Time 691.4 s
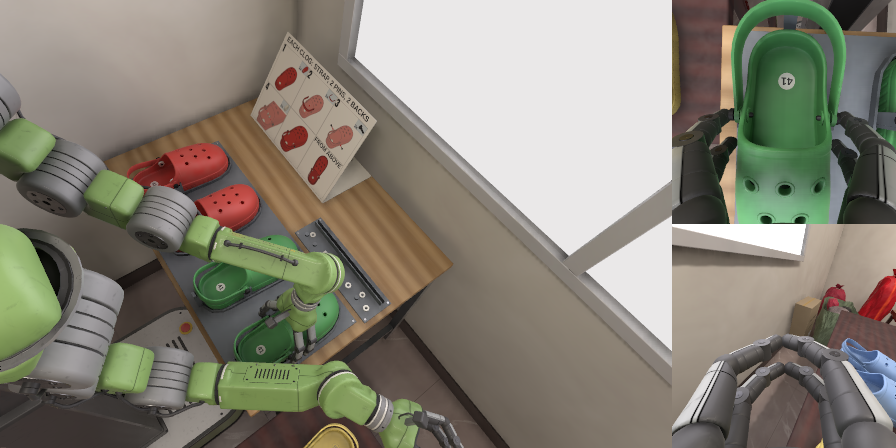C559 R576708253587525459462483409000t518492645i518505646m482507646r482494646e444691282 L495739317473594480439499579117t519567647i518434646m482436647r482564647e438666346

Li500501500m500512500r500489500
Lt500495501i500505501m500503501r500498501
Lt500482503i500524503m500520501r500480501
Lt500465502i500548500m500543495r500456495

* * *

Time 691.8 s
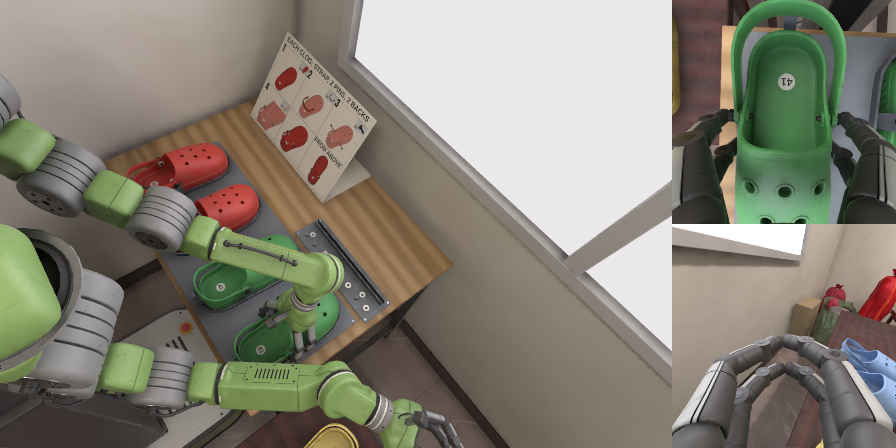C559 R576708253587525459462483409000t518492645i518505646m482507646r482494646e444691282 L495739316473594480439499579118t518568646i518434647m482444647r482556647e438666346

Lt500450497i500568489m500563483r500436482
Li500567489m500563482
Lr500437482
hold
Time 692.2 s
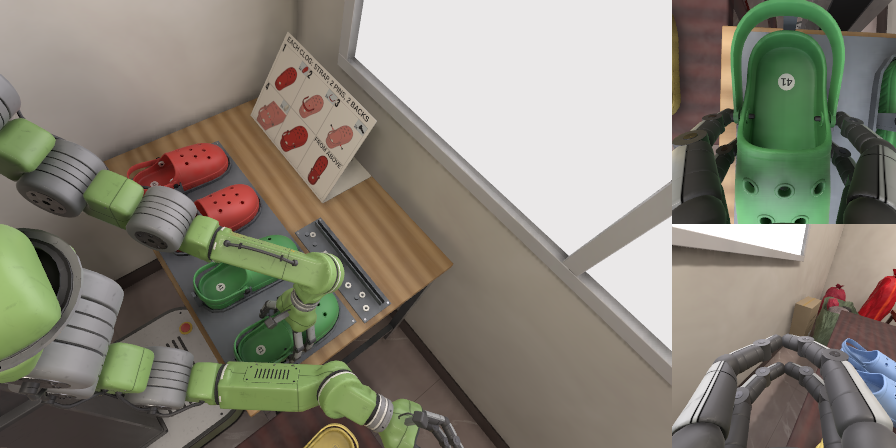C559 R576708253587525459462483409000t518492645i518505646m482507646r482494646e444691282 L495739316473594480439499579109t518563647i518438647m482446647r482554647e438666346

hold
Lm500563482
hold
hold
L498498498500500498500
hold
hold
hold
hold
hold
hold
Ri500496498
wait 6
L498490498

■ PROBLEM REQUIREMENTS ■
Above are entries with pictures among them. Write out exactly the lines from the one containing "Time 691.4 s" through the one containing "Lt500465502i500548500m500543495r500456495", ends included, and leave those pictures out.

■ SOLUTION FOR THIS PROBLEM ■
Time 691.4 s
C559 R576708253587525459462483409000t518492645i518505646m482507646r482494646e444691282 L495739317473594480439499579117t519567647i518434646m482436647r482564647e438666346

Li500501500m500512500r500489500
Lt500495501i500505501m500503501r500498501
Lt500482503i500524503m500520501r500480501
Lt500465502i500548500m500543495r500456495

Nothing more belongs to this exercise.